Ashley wonders what she will do if she needs surgery in the future. She also worries about how her health could affect her relationship with her fiancé and plans for the future.

"I just got engaged a few months ago, and my fiancé is very supportive. He knows the history and has gone with me to a couple of mammograms. I always think in the back of my mind, though, is my sexual relationship going to change if I have to have surgery?"

Ashley is not ready to have children now, but she thinks about whether her history of breast problems and her mother’s history of breast cancer could resurface in her children. But her mother has advocated for Ashley to get the best tests possible, and Ashley knows she will support her children in the same way if they develop breast problems.

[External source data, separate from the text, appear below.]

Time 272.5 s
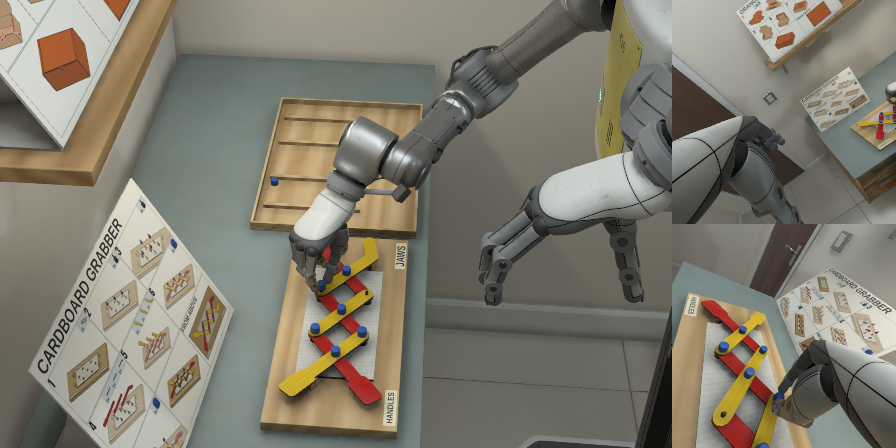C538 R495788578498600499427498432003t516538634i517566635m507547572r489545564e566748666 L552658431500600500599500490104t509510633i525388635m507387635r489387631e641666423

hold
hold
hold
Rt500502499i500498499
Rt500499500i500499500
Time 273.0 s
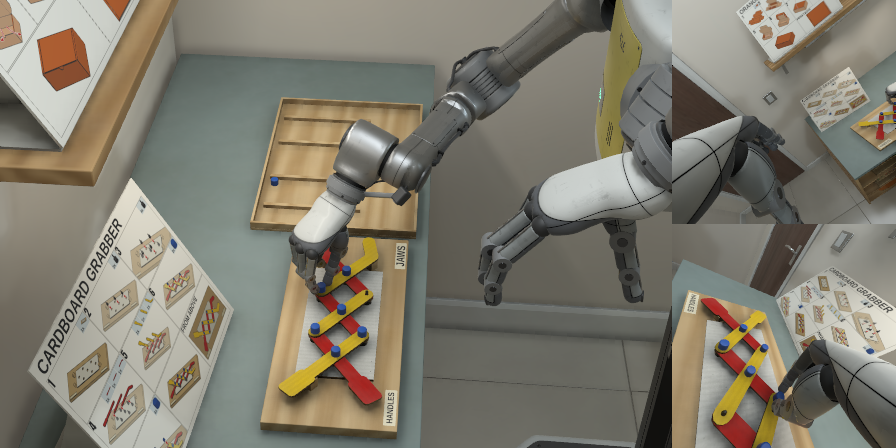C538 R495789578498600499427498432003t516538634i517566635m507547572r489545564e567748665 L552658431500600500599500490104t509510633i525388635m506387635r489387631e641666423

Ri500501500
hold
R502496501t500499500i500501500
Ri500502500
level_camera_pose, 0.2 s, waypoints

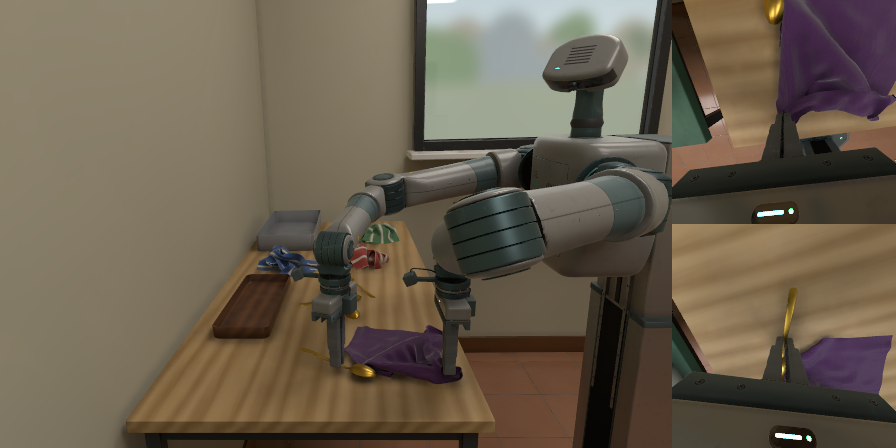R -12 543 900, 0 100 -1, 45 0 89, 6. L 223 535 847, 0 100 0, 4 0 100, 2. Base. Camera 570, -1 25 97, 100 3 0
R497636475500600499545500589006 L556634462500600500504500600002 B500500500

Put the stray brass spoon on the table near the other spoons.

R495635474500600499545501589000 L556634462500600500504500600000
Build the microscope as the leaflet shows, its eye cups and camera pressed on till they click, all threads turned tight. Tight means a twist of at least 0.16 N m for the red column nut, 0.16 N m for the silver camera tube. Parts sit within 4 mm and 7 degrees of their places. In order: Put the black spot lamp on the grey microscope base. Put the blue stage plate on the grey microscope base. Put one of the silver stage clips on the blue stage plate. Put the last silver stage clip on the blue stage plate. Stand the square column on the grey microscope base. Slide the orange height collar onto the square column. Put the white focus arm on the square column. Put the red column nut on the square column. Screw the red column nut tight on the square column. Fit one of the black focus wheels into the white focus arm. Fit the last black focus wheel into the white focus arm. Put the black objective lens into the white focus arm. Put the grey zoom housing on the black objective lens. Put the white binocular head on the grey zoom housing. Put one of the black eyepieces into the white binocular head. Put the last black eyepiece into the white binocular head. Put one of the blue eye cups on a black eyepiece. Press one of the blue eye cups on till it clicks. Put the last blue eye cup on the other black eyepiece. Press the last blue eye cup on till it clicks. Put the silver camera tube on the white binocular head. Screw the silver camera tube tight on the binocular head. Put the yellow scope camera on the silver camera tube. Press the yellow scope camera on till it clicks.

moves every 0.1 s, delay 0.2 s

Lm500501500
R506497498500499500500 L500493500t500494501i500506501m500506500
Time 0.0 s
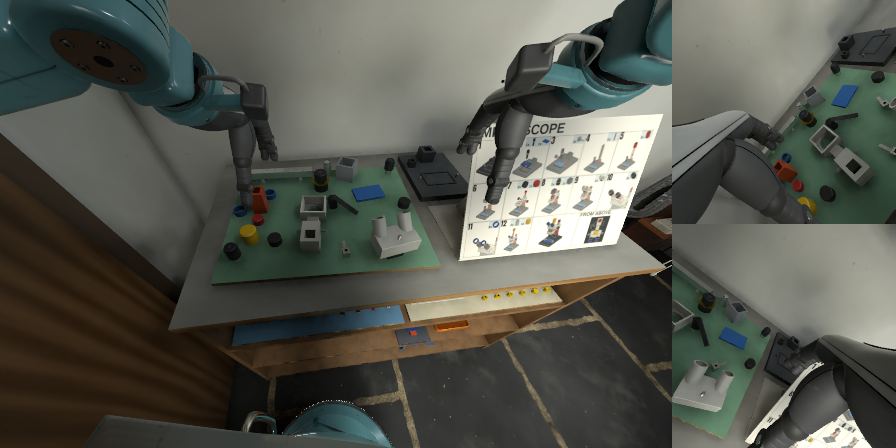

In her work as a public health student, Ashley uses her experience with breast problems to better relate to people with health issues. Last spring, she worked with Sisters’ Health Initiative, a breast cancer support group for African-American women in North Philadelphia.

"I’ve gotten through having all the mammograms and ultrasounds, and I’ve completely gotten over my modesty issue," Ashley says. "I’m more comfortable talking about it and why I’ve made the decisions I did. You need to talk to people. That’s what will help us get through it."